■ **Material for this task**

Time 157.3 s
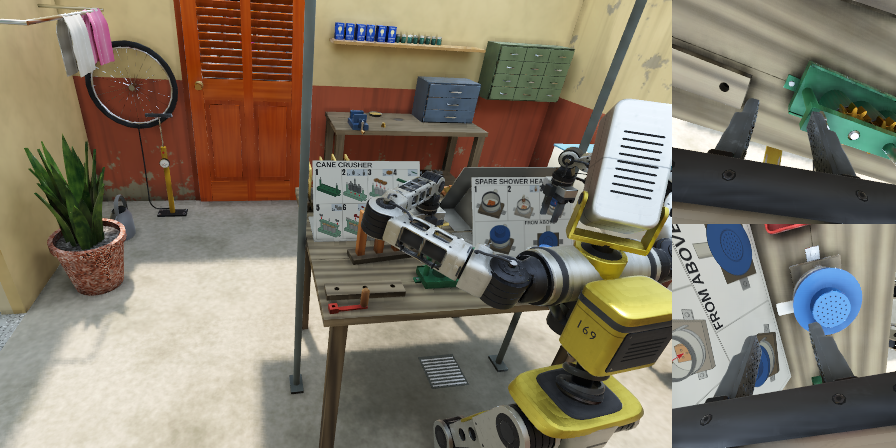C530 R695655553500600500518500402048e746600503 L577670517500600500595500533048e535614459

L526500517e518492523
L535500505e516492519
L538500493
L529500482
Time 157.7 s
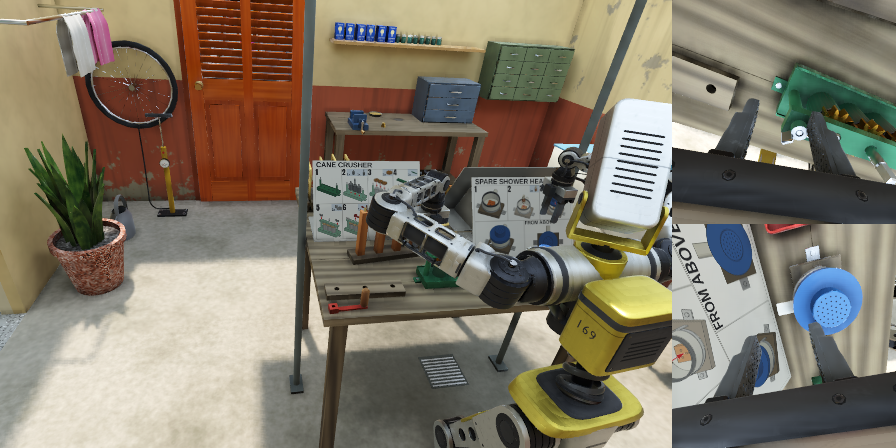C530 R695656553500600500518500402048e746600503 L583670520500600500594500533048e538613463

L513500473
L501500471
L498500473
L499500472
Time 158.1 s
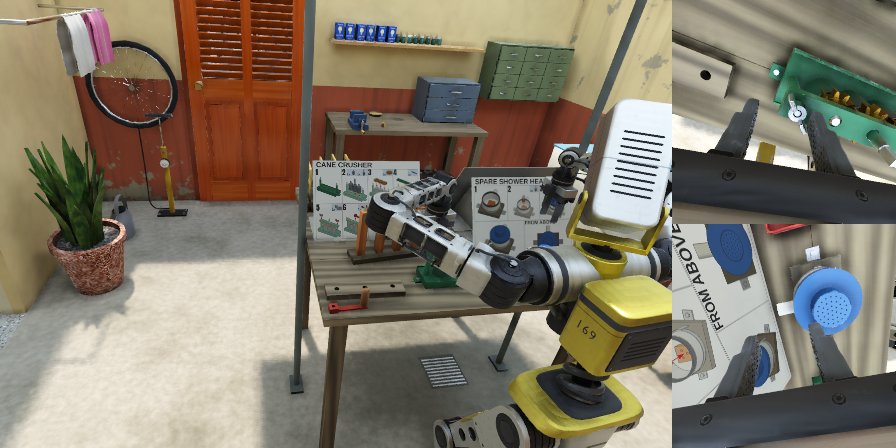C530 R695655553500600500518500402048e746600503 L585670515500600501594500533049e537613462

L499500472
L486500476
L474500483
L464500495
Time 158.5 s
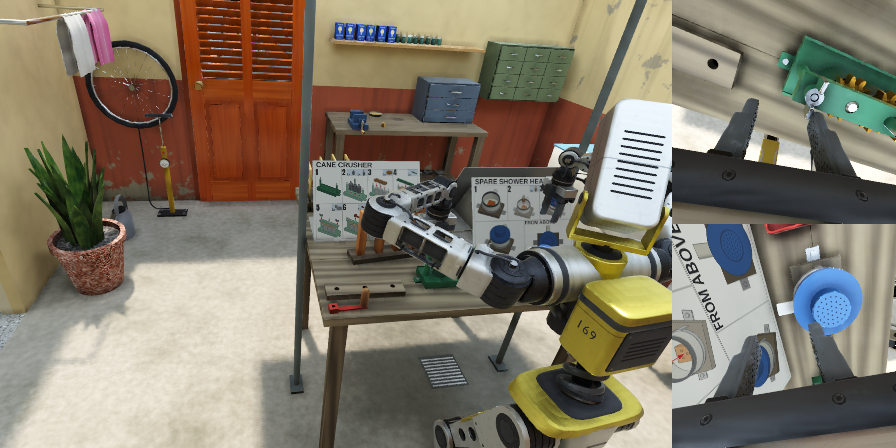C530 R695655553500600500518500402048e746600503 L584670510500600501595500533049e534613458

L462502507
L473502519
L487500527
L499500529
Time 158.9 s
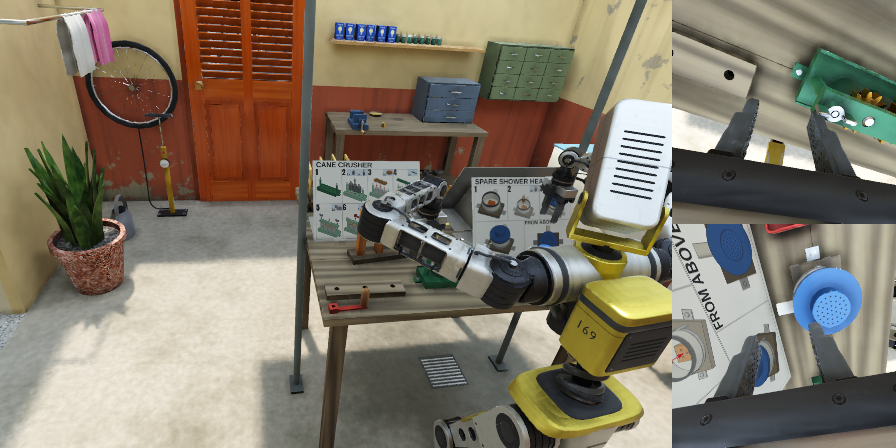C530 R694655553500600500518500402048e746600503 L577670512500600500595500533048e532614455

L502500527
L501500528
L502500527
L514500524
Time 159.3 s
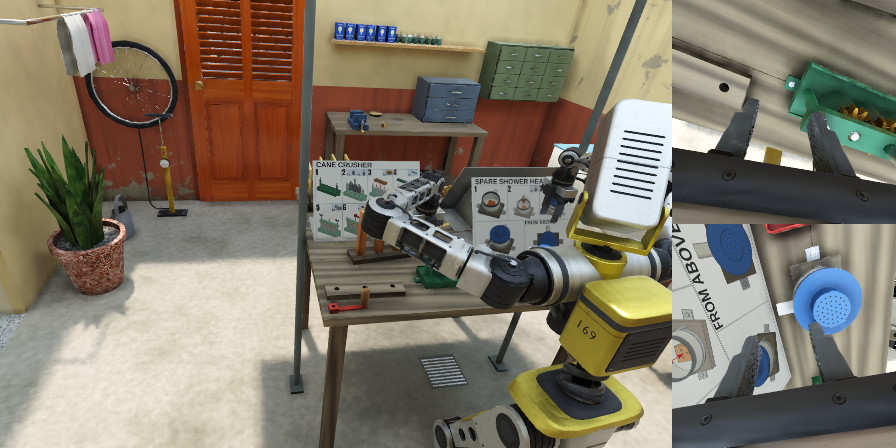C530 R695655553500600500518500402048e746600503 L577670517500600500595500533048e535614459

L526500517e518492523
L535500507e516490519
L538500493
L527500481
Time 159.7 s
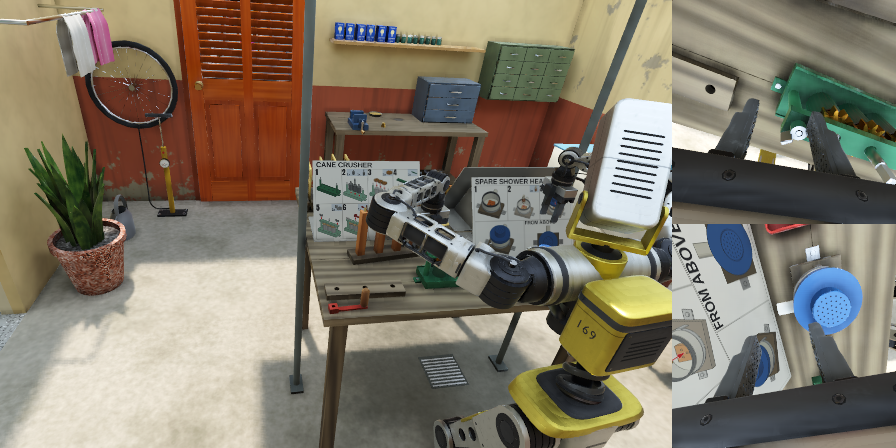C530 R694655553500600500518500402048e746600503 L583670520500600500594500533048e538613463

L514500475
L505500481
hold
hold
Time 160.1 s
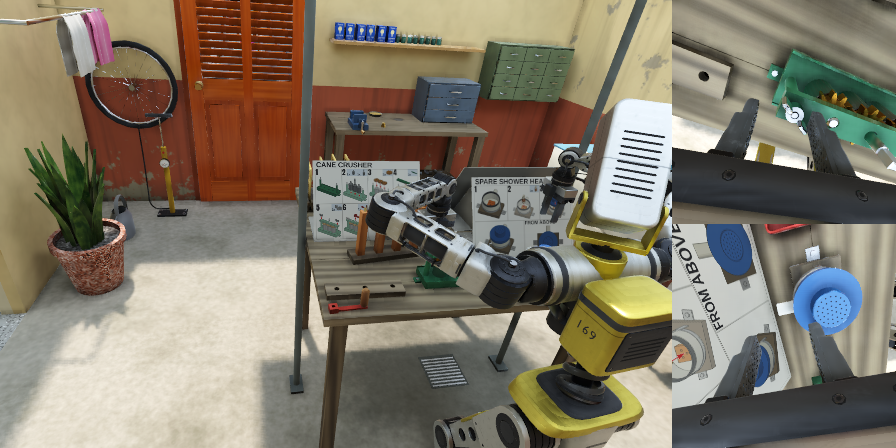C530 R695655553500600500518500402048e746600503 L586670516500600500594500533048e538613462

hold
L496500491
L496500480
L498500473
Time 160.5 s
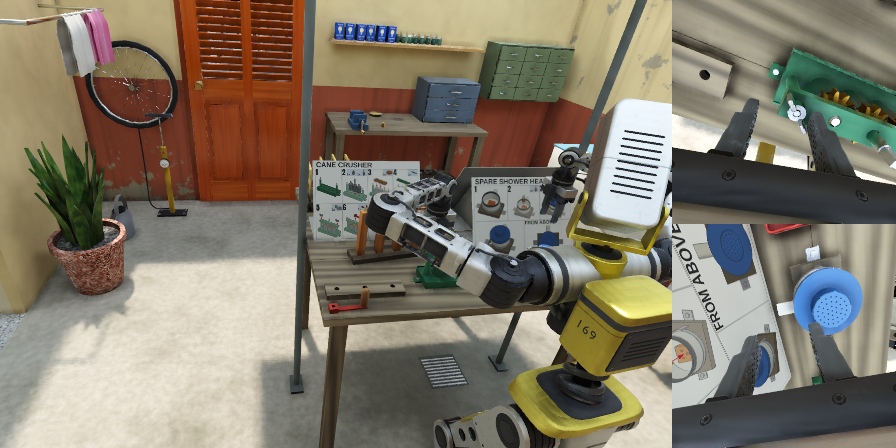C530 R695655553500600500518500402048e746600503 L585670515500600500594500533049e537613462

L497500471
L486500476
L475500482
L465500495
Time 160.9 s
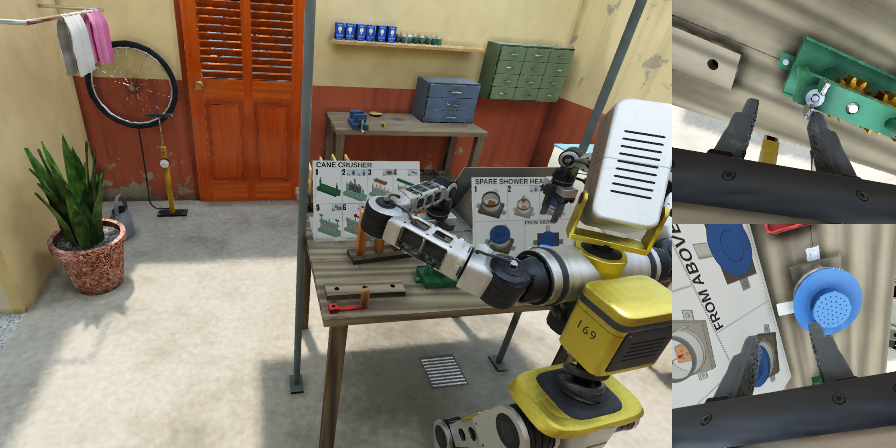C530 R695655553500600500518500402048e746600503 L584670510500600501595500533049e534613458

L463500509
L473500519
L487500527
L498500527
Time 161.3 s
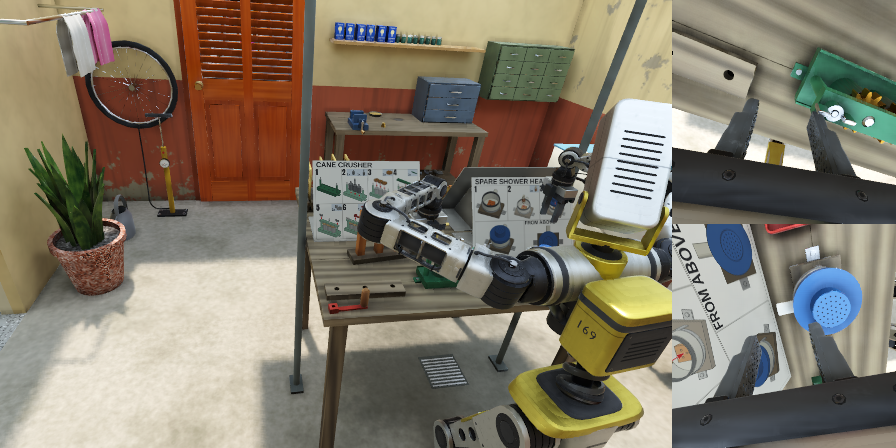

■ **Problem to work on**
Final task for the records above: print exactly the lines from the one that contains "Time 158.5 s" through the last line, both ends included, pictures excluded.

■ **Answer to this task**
Time 158.5 s
C530 R695655553500600500518500402048e746600503 L584670510500600501595500533049e534613458

L462502507
L473502519
L487500527
L499500529
Time 158.9 s
C530 R694655553500600500518500402048e746600503 L577670512500600500595500533048e532614455

L502500527
L501500528
L502500527
L514500524
Time 159.3 s
C530 R695655553500600500518500402048e746600503 L577670517500600500595500533048e535614459

L526500517e518492523
L535500507e516490519
L538500493
L527500481
Time 159.7 s
C530 R694655553500600500518500402048e746600503 L583670520500600500594500533048e538613463

L514500475
L505500481
hold
hold
Time 160.1 s
C530 R695655553500600500518500402048e746600503 L586670516500600500594500533048e538613462

hold
L496500491
L496500480
L498500473
Time 160.5 s
C530 R695655553500600500518500402048e746600503 L585670515500600500594500533049e537613462

L497500471
L486500476
L475500482
L465500495
Time 160.9 s
C530 R695655553500600500518500402048e746600503 L584670510500600501595500533049e534613458

L463500509
L473500519
L487500527
L498500527
Time 161.3 s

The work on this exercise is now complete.